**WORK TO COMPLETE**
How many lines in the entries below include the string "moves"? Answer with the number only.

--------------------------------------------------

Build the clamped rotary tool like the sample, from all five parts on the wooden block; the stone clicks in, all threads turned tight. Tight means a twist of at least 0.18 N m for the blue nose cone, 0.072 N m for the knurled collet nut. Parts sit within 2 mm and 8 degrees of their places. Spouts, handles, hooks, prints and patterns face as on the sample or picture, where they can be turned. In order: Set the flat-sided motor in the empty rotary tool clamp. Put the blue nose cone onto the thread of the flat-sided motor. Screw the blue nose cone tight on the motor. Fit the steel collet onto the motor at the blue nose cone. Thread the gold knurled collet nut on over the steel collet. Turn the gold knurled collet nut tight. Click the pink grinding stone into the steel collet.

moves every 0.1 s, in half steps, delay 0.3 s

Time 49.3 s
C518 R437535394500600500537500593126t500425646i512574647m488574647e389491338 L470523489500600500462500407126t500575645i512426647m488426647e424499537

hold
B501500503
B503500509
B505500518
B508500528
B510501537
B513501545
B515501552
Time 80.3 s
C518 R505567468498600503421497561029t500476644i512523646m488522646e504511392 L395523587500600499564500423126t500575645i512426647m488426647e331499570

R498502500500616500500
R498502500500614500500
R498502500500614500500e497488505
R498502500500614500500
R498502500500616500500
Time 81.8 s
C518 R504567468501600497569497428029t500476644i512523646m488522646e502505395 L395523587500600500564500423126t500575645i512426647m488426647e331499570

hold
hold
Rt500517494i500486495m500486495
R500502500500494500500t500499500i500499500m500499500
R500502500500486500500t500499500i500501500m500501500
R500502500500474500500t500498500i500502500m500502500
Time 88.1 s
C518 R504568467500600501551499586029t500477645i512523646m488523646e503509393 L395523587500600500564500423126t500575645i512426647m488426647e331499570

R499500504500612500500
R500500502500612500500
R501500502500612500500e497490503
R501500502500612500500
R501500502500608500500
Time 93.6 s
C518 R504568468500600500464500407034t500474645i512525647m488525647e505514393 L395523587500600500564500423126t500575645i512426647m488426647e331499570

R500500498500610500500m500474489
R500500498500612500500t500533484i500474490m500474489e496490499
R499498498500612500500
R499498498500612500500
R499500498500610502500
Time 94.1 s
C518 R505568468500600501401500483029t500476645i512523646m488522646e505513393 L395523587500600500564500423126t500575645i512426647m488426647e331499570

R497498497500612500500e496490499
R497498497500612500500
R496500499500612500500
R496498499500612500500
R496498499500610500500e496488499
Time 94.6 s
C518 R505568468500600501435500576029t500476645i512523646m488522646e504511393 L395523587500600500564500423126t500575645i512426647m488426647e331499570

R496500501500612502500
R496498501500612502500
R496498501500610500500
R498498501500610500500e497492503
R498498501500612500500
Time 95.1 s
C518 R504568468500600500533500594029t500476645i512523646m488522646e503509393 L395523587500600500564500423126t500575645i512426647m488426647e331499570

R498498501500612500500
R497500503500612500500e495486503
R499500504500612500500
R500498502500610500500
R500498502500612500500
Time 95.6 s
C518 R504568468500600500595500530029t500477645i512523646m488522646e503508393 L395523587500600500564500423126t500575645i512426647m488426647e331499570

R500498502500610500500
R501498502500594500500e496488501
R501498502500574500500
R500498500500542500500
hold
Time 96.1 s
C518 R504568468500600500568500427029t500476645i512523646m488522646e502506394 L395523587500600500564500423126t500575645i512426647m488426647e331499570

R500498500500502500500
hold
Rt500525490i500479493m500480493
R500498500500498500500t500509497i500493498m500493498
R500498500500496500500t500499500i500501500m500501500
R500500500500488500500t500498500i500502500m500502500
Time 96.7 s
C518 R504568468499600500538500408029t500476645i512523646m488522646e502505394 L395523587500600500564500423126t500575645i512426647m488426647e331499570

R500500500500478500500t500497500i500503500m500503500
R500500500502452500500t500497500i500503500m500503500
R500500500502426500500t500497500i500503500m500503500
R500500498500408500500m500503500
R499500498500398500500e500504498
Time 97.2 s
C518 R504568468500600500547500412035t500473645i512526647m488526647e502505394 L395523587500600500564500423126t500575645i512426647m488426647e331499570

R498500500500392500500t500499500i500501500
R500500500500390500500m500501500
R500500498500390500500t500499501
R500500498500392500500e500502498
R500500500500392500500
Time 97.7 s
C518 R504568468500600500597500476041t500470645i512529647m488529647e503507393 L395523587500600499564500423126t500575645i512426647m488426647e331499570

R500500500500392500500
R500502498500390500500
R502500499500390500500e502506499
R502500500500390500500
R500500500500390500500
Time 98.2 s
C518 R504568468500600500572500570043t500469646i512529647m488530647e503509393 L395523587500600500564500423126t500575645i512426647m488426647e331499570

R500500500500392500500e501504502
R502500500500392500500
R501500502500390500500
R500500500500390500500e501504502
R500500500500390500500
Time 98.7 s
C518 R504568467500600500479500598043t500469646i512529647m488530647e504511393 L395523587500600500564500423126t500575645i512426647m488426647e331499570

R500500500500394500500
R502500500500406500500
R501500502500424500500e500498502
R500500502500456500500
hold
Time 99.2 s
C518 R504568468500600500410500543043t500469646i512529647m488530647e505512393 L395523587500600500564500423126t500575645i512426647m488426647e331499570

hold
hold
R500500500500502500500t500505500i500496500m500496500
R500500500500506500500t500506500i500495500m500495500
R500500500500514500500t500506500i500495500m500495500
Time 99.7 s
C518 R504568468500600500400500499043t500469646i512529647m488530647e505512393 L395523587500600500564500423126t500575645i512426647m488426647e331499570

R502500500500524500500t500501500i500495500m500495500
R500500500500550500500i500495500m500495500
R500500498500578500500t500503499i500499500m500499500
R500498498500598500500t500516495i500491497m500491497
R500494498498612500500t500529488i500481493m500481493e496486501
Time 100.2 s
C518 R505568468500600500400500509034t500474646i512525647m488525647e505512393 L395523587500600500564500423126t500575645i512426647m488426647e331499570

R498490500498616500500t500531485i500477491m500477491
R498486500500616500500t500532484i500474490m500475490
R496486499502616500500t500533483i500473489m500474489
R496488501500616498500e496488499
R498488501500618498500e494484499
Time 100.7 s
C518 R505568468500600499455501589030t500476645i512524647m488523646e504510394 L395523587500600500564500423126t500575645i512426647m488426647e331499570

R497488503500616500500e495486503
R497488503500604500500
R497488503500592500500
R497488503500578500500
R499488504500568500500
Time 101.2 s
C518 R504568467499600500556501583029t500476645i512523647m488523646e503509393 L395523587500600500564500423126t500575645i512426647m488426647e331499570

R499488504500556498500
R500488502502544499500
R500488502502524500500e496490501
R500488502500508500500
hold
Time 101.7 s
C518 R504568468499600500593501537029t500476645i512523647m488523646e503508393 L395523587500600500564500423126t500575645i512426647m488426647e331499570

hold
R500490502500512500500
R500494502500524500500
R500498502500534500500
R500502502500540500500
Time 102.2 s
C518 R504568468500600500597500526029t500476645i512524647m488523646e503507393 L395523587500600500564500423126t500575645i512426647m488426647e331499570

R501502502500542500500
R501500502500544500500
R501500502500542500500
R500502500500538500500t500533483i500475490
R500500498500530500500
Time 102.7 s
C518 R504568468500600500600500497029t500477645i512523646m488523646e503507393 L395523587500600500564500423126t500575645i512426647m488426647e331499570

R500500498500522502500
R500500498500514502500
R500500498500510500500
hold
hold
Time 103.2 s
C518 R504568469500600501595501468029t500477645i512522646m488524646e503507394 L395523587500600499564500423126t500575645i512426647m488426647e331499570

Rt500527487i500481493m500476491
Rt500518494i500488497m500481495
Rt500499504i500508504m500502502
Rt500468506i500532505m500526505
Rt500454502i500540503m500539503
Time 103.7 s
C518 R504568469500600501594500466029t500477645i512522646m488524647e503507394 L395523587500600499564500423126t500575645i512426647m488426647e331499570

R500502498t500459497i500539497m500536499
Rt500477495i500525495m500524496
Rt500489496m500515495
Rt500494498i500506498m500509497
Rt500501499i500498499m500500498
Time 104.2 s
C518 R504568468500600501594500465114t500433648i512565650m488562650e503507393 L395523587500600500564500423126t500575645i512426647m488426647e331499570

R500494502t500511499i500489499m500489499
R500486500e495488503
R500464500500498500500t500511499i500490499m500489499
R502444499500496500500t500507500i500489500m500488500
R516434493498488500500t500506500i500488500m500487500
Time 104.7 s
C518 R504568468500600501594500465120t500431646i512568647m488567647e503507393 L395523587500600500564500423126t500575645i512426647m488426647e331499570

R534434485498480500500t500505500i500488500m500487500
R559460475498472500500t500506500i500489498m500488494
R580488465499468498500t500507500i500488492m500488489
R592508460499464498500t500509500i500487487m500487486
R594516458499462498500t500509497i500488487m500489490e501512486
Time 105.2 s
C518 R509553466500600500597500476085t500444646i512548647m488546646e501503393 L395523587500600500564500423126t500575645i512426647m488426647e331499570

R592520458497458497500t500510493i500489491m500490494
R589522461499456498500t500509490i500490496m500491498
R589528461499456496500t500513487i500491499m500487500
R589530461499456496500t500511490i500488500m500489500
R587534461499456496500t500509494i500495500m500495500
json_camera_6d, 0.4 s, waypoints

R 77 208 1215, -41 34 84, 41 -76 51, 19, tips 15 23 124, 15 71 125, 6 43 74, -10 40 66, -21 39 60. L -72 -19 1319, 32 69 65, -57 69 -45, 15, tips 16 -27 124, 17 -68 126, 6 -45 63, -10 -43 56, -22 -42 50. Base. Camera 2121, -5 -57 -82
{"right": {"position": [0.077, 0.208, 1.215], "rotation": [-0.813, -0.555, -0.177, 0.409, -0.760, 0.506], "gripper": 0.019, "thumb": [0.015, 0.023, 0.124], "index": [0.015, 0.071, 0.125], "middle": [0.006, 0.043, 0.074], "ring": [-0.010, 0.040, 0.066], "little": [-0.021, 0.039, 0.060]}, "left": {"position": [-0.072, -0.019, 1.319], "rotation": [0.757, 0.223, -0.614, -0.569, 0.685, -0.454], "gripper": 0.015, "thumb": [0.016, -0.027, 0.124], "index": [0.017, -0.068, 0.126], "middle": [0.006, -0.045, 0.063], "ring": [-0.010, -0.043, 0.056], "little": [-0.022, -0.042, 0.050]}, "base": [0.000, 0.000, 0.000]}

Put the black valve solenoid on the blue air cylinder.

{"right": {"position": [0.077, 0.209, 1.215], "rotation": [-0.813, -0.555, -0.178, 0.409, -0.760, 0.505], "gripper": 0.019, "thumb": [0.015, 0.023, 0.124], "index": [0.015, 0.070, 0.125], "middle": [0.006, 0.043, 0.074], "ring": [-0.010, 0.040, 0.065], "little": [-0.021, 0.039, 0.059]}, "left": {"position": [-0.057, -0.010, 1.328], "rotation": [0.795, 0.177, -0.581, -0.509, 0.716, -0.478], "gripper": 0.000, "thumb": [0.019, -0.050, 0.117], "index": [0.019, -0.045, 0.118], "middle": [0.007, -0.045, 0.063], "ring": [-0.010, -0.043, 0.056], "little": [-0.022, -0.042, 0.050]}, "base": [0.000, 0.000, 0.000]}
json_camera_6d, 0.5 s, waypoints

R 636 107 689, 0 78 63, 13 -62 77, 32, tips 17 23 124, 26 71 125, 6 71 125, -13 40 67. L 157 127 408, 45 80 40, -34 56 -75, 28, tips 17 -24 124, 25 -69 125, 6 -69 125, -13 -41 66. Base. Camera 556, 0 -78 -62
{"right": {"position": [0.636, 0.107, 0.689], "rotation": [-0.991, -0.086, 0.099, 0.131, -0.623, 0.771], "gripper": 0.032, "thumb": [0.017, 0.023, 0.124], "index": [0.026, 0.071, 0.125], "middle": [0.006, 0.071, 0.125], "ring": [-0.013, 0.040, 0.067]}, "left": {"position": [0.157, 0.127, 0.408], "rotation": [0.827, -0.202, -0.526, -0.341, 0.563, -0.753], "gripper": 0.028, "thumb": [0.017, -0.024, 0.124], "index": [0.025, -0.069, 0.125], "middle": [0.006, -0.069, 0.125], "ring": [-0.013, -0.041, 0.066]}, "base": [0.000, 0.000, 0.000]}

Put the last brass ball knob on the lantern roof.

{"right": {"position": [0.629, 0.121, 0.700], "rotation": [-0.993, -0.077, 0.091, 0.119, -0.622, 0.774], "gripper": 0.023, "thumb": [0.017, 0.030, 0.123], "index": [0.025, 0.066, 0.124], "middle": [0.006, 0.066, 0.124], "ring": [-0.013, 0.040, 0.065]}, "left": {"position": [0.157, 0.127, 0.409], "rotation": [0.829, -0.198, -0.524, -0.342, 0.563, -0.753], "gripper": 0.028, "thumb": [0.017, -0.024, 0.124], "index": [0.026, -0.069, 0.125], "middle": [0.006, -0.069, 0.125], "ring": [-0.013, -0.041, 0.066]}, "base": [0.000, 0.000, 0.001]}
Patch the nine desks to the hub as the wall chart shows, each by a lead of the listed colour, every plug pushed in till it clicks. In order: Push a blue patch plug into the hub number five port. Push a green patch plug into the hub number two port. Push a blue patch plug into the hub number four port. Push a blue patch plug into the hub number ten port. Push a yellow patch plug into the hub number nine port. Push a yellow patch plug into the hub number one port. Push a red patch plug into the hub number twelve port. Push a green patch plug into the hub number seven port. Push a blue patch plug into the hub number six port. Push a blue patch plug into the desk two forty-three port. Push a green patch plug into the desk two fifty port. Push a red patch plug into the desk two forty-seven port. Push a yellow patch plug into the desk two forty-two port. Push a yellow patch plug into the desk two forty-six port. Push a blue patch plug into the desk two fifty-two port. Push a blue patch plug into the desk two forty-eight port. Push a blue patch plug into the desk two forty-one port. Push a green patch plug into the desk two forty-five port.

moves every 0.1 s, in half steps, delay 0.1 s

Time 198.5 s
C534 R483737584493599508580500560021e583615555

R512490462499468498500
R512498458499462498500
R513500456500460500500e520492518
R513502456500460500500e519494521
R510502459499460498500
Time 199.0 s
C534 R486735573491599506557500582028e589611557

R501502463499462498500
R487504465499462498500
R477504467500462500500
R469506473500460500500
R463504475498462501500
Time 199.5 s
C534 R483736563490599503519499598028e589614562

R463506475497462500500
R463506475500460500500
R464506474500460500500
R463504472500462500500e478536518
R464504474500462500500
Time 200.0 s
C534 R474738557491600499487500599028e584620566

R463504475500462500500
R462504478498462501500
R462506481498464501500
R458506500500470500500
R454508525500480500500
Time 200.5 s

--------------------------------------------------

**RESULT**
2